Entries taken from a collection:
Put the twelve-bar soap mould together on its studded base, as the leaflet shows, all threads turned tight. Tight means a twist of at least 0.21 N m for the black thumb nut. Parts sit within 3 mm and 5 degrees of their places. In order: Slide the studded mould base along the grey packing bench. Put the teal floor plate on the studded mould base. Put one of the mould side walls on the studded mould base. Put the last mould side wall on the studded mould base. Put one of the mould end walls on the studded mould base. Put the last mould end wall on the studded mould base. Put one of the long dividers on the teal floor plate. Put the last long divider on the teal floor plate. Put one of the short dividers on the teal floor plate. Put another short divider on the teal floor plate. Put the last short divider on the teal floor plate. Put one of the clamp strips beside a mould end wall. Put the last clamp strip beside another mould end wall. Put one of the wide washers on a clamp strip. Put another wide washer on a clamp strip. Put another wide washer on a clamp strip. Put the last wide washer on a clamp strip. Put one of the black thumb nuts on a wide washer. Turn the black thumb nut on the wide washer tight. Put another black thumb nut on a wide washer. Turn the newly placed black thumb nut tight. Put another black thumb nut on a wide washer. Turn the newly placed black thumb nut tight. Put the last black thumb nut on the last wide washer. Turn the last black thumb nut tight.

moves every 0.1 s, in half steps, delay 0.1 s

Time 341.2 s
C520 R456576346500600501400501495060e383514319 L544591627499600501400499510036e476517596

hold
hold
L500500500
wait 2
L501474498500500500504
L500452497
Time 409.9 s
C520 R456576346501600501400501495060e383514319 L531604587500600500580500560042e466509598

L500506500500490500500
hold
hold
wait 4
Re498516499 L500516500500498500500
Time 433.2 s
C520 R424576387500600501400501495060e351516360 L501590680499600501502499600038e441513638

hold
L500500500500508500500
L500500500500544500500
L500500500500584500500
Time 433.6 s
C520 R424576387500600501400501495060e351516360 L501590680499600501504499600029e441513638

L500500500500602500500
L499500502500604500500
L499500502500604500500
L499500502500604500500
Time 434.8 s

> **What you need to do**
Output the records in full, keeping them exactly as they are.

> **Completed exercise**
Put the twelve-bar soap mould together on its studded base, as the leaflet shows, all threads turned tight. Tight means a twist of at least 0.21 N m for the black thumb nut. Parts sit within 3 mm and 5 degrees of their places. In order: Slide the studded mould base along the grey packing bench. Put the teal floor plate on the studded mould base. Put one of the mould side walls on the studded mould base. Put the last mould side wall on the studded mould base. Put one of the mould end walls on the studded mould base. Put the last mould end wall on the studded mould base. Put one of the long dividers on the teal floor plate. Put the last long divider on the teal floor plate. Put one of the short dividers on the teal floor plate. Put another short divider on the teal floor plate. Put the last short divider on the teal floor plate. Put one of the clamp strips beside a mould end wall. Put the last clamp strip beside another mould end wall. Put one of the wide washers on a clamp strip. Put another wide washer on a clamp strip. Put another wide washer on a clamp strip. Put the last wide washer on a clamp strip. Put one of the black thumb nuts on a wide washer. Turn the black thumb nut on the wide washer tight. Put another black thumb nut on a wide washer. Turn the newly placed black thumb nut tight. Put another black thumb nut on a wide washer. Turn the newly placed black thumb nut tight. Put the last black thumb nut on the last wide washer. Turn the last black thumb nut tight.

moves every 0.1 s, in half steps, delay 0.1 s

Time 341.2 s
C520 R456576346500600501400501495060e383514319 L544591627499600501400499510036e476517596

hold
hold
L500500500
wait 2
L501474498500500500504
L500452497
Time 409.9 s
C520 R456576346501600501400501495060e383514319 L531604587500600500580500560042e466509598

L500506500500490500500
hold
hold
wait 4
Re498516499 L500516500500498500500
Time 433.2 s
C520 R424576387500600501400501495060e351516360 L501590680499600501502499600038e441513638

hold
L500500500500508500500
L500500500500544500500
L500500500500584500500
Time 433.6 s
C520 R424576387500600501400501495060e351516360 L501590680499600501504499600029e441513638

L500500500500602500500
L499500502500604500500
L499500502500604500500
L499500502500604500500
Time 434.8 s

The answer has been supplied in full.